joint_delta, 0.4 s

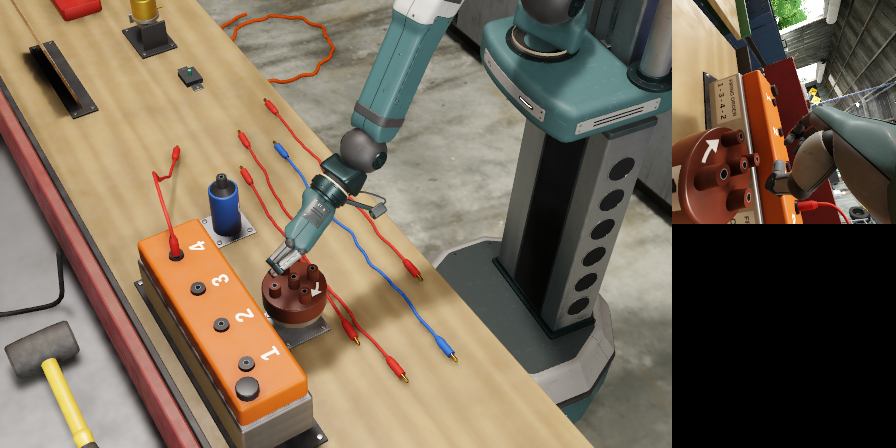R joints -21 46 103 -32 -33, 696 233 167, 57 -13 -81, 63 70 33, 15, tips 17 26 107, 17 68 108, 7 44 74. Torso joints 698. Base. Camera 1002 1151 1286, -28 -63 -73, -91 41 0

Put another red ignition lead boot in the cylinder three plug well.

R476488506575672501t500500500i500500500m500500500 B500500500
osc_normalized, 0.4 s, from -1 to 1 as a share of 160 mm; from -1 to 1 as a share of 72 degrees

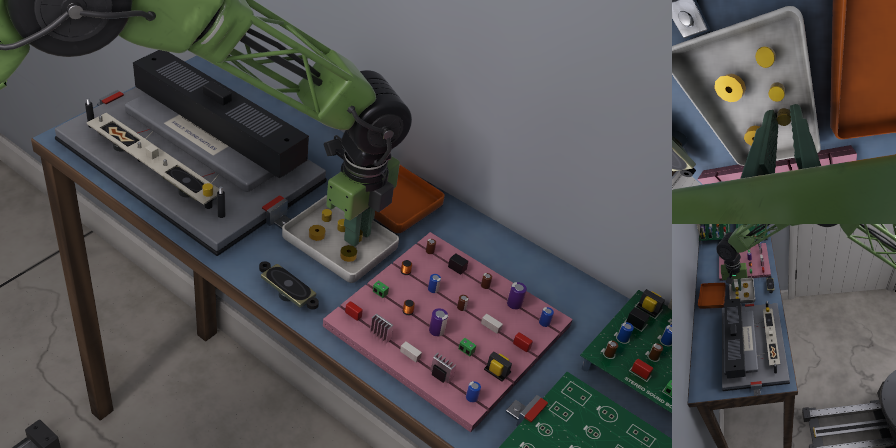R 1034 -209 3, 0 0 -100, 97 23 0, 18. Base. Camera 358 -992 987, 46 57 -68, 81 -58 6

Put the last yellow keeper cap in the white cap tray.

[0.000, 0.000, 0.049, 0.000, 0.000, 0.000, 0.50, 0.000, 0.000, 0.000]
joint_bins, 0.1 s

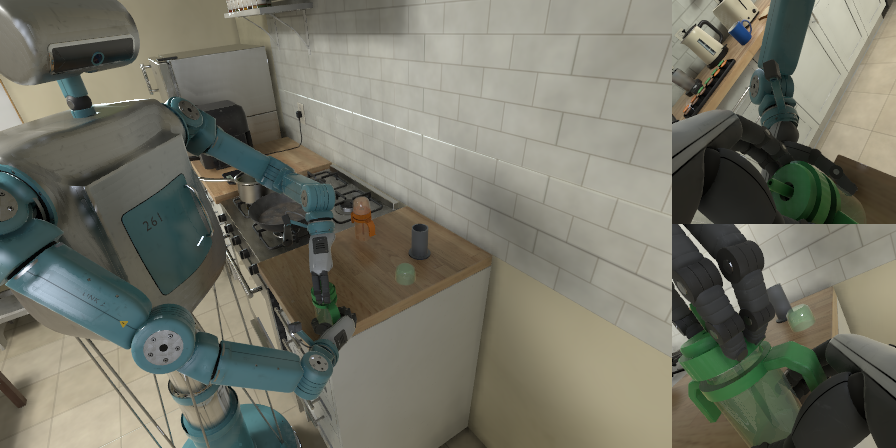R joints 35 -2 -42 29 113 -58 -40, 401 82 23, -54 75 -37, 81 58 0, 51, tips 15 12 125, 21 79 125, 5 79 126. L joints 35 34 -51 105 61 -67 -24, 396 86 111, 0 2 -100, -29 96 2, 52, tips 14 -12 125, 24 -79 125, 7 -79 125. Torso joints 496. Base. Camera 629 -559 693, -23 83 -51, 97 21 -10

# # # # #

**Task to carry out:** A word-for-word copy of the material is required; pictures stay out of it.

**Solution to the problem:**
joint_delta, 0.4 s

R joints -21 46 103 -32 -33, 696 233 167, 57 -13 -81, 63 70 33, 15, tips 17 26 107, 17 68 108, 7 44 74. Torso joints 698. Base. Camera 1002 1151 1286, -28 -63 -73, -91 41 0

Put another red ignition lead boot in the cylinder three plug well.

R476488506575672501t500500500i500500500m500500500 B500500500
osc_normalized, 0.4 s, from -1 to 1 as a share of 160 mm; from -1 to 1 as a share of 72 degrees

R 1034 -209 3, 0 0 -100, 97 23 0, 18. Base. Camera 358 -992 987, 46 57 -68, 81 -58 6

Put the last yellow keeper cap in the white cap tray.

[0.000, 0.000, 0.049, 0.000, 0.000, 0.000, 0.50, 0.000, 0.000, 0.000]
joint_bins, 0.1 s

R joints 35 -2 -42 29 113 -58 -40, 401 82 23, -54 75 -37, 81 58 0, 51, tips 15 12 125, 21 79 125, 5 79 126. L joints 35 34 -51 105 61 -67 -24, 396 86 111, 0 2 -100, -29 96 2, 52, tips 14 -12 125, 24 -79 125, 7 -79 125. Torso joints 496. Base. Camera 629 -559 693, -23 83 -51, 97 21 -10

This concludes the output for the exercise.